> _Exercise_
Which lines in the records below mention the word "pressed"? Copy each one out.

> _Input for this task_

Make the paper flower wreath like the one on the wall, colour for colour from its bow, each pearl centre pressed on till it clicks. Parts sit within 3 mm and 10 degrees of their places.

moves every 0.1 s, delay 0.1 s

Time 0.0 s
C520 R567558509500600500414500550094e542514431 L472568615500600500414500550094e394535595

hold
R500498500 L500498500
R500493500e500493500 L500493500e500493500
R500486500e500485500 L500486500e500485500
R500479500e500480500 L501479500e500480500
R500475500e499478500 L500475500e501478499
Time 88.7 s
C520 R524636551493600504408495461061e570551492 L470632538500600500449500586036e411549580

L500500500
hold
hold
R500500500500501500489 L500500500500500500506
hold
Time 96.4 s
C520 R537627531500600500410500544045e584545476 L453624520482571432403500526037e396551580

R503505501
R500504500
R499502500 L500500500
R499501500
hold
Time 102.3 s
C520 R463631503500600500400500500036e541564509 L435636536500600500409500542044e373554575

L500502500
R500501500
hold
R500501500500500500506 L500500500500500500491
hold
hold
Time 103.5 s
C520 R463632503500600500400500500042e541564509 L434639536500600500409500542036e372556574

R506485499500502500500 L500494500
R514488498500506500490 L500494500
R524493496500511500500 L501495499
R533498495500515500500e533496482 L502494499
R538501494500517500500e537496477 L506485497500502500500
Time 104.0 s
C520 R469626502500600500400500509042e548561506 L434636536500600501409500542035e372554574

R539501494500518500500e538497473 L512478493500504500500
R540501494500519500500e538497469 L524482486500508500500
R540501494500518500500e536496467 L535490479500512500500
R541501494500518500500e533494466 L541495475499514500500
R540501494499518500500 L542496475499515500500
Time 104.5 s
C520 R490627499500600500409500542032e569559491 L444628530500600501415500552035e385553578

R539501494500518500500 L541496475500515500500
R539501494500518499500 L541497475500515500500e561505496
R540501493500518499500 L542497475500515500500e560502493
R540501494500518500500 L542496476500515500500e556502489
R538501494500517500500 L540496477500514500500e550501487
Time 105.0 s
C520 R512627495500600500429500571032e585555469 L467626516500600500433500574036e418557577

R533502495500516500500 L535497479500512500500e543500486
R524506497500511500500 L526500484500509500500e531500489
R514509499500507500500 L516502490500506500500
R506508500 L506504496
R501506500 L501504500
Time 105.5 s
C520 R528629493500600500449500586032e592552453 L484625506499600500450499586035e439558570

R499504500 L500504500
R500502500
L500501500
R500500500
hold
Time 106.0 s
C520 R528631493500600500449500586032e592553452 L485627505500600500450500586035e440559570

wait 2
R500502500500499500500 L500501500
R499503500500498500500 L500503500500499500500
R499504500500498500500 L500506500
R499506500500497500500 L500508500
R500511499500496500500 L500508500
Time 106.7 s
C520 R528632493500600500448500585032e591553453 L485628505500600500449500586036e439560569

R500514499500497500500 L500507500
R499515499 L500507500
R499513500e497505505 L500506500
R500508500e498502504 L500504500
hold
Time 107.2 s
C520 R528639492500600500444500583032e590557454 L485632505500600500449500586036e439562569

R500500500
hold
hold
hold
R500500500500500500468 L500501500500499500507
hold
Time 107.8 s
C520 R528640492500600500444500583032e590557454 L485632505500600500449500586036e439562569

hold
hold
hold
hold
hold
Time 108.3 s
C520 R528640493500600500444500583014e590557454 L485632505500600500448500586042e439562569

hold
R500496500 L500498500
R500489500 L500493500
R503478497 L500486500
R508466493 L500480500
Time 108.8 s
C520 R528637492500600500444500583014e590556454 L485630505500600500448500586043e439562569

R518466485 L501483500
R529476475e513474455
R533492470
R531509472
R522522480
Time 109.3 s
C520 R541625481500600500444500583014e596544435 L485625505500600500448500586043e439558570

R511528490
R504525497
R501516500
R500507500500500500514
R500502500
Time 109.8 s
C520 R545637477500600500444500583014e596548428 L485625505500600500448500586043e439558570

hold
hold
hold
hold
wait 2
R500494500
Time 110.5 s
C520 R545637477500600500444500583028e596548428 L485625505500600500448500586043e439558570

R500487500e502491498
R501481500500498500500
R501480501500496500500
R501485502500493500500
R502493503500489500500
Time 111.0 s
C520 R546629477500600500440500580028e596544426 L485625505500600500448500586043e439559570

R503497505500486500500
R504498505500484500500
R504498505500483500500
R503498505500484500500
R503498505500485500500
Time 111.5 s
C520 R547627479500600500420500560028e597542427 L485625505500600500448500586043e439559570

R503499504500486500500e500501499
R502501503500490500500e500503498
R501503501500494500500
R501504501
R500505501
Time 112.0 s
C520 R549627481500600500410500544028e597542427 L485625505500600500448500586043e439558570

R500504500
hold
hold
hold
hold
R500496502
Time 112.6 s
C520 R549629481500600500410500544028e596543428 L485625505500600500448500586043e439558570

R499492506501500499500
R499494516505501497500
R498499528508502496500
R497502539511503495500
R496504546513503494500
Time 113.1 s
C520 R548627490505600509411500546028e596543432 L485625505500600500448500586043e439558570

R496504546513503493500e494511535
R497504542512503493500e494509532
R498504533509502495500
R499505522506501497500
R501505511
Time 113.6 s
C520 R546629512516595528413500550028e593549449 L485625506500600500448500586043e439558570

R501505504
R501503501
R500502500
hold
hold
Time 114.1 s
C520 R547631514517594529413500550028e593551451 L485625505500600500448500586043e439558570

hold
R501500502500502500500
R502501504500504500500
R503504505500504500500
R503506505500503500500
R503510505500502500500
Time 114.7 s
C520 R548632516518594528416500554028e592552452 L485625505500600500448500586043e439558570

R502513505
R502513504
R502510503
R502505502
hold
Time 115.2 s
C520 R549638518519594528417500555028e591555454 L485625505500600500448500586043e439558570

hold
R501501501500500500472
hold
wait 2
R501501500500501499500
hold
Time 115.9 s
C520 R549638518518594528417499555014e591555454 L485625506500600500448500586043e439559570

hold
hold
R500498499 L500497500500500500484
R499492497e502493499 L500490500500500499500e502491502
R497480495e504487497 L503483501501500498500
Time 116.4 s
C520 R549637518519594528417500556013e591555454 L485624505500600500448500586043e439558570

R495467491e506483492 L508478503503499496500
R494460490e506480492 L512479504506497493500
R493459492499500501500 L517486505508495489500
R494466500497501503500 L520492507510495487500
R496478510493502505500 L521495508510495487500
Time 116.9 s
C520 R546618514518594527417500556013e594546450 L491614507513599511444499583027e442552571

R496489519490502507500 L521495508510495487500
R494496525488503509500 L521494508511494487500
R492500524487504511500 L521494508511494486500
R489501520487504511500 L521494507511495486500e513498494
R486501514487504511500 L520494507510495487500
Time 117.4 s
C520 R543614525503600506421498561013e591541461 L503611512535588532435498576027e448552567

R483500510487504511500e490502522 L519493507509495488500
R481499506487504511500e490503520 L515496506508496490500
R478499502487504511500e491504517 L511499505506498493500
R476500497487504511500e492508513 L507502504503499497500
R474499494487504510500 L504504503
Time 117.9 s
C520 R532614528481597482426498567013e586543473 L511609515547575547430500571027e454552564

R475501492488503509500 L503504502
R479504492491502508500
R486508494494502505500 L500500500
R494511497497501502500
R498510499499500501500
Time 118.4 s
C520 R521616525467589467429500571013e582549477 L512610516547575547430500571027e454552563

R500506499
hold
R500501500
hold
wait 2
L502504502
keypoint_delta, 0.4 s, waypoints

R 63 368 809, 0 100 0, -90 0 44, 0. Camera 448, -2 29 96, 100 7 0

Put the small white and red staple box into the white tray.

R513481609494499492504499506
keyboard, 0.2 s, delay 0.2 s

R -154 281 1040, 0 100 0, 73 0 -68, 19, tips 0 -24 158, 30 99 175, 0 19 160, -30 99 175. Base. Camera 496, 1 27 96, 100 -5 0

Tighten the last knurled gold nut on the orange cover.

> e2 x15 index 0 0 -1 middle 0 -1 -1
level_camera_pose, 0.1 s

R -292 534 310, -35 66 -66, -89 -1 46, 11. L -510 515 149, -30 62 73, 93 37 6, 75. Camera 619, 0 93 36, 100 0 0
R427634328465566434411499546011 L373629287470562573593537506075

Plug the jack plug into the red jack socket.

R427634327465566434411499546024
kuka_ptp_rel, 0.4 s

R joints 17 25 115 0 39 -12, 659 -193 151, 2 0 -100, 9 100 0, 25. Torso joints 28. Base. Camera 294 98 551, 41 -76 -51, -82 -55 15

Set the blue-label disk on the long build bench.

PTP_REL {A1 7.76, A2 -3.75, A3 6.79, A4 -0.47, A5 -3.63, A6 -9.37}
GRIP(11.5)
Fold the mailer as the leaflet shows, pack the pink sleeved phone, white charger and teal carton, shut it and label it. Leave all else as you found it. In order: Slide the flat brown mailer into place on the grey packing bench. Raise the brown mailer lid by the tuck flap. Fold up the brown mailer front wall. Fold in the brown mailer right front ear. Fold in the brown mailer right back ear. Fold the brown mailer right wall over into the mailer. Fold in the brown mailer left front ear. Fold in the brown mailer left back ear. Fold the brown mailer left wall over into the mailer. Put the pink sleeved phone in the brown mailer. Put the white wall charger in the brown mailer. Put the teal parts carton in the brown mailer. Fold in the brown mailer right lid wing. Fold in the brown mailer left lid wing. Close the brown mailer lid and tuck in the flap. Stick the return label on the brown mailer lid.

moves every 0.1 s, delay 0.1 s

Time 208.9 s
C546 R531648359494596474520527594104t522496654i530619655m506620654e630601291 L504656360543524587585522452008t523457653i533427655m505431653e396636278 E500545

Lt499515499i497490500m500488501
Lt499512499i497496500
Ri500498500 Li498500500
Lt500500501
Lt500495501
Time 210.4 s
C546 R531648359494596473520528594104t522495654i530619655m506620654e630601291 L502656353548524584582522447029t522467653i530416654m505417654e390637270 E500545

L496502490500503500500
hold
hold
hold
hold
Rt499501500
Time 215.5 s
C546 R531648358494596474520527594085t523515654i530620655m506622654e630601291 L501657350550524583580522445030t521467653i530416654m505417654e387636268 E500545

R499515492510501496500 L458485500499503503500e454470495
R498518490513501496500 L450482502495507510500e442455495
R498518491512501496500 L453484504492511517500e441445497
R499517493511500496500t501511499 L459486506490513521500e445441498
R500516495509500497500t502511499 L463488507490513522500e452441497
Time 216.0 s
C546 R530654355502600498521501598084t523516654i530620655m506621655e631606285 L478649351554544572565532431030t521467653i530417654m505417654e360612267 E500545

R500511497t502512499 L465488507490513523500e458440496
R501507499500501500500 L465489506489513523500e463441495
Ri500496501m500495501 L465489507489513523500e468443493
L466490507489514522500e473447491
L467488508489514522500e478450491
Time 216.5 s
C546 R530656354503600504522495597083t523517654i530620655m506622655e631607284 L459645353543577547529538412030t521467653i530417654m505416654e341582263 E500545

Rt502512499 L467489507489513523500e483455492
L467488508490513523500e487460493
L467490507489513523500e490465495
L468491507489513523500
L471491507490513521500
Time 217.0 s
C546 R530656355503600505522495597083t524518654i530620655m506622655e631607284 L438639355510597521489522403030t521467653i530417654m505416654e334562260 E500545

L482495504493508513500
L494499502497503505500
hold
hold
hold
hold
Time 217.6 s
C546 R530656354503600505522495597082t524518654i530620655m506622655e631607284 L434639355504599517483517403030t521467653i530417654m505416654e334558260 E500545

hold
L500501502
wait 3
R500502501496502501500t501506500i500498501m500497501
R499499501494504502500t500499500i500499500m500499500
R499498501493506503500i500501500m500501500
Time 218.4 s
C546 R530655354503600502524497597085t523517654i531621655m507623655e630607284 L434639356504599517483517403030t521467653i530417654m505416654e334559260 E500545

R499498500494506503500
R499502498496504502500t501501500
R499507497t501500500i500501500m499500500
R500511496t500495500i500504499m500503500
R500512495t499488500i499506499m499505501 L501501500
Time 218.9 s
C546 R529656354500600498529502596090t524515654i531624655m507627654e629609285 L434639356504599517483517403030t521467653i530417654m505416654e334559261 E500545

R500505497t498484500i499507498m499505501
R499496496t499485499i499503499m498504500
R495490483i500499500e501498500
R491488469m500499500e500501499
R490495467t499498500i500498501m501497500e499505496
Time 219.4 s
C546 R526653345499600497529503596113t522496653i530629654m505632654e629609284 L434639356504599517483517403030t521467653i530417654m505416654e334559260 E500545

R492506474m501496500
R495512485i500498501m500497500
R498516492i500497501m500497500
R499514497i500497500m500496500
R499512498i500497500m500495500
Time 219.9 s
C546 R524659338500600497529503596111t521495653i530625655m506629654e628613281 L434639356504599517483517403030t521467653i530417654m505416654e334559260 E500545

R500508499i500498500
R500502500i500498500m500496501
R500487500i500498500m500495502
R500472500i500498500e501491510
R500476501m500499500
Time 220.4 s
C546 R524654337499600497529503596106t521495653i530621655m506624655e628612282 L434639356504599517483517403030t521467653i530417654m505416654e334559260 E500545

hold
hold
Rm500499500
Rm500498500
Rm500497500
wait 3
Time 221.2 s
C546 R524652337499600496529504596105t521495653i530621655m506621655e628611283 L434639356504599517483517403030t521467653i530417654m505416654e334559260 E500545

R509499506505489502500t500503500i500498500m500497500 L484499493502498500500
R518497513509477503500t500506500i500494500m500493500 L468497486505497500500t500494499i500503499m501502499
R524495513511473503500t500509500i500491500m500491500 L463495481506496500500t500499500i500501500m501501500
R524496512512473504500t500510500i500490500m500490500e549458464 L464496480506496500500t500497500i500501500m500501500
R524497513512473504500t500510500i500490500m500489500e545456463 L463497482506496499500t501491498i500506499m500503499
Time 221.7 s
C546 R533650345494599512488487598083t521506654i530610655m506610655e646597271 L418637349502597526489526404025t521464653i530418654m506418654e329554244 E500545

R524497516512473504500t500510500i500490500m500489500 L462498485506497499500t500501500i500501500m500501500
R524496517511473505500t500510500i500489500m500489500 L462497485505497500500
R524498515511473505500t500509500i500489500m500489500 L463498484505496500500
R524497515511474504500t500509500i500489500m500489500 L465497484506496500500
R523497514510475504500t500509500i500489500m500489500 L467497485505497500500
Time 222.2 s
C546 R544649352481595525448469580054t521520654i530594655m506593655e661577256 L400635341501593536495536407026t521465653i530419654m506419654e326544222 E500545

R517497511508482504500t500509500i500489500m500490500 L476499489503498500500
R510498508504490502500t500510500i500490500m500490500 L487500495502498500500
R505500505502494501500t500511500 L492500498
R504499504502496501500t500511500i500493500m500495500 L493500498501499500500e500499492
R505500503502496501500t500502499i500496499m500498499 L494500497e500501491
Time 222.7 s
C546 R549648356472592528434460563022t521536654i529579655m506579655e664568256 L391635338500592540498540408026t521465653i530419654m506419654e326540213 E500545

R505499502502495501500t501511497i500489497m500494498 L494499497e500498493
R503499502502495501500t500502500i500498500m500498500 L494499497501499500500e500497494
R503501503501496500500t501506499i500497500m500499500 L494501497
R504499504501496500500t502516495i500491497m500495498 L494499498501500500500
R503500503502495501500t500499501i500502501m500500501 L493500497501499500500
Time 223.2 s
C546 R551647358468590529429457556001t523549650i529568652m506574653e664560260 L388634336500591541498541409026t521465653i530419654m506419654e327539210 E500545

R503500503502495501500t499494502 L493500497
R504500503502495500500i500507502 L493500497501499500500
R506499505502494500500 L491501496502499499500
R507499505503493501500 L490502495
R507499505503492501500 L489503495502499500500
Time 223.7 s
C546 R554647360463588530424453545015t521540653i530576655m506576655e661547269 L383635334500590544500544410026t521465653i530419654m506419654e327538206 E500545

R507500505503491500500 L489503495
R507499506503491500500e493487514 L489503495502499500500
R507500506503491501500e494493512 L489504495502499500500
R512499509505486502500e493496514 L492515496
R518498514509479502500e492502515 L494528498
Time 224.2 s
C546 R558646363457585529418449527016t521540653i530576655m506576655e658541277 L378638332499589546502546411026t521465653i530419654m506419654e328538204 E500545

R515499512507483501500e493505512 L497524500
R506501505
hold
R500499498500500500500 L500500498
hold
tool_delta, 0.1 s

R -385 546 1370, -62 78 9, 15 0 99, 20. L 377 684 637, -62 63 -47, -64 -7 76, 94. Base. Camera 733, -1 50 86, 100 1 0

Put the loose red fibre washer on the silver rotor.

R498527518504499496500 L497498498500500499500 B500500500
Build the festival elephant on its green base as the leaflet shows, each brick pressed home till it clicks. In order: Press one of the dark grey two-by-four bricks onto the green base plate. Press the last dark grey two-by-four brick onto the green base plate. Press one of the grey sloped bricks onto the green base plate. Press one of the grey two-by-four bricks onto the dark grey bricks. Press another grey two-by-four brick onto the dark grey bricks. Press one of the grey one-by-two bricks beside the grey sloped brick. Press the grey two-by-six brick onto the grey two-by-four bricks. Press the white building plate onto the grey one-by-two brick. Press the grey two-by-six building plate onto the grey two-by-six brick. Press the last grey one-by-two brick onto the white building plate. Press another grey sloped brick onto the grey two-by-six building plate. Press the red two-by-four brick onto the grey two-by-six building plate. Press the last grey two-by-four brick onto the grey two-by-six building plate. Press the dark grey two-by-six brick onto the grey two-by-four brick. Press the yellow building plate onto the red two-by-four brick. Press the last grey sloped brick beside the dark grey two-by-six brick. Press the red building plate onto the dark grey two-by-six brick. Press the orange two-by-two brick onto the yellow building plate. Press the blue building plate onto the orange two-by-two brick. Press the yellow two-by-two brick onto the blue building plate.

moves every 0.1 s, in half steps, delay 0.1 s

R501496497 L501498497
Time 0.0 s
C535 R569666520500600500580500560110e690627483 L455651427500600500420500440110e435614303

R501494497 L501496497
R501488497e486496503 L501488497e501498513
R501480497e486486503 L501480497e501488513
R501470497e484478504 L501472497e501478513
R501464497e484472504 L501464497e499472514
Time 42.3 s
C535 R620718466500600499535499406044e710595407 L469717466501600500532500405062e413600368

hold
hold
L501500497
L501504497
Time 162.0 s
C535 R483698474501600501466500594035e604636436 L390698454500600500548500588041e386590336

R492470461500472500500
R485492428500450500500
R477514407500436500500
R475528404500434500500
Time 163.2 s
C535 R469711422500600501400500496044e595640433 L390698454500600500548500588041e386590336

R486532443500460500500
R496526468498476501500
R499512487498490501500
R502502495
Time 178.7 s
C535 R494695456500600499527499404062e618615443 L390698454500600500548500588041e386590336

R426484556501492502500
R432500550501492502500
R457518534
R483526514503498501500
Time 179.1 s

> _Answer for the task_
Make the paper flower wreath like the one on the wall, colour for colour from its bow, each pearl centre pressed on till it clicks. Parts sit within 3 mm and 10 degrees of their places.
Build the festival elephant on its green base as the leaflet shows, each brick pressed home till it clicks. In order: Press one of the dark grey two-by-four bricks onto the green base plate. Press the last dark grey two-by-four brick onto the green base plate. Press one of the grey sloped bricks onto the green base plate. Press one of the grey two-by-four bricks onto the dark grey bricks. Press another grey two-by-four brick onto the dark grey bricks. Press one of the grey one-by-two bricks beside the grey sloped brick. Press the grey two-by-six brick onto the grey two-by-four bricks. Press the white building plate onto the grey one-by-two brick. Press the grey two-by-six building plate onto the grey two-by-six brick. Press the last grey one-by-two brick onto the white building plate. Press another grey sloped brick onto the grey two-by-six building plate. Press the red two-by-four brick onto the grey two-by-six building plate. Press the last grey two-by-four brick onto the grey two-by-six building plate. Press the dark grey two-by-six brick onto the grey two-by-four brick. Press the yellow building plate onto the red two-by-four brick. Press the last grey sloped brick beside the dark grey two-by-six brick. Press the red building plate onto the dark grey two-by-six brick. Press the orange two-by-two brick onto the yellow building plate. Press the blue building plate onto the orange two-by-two brick. Press the yellow two-by-two brick onto the blue building plate.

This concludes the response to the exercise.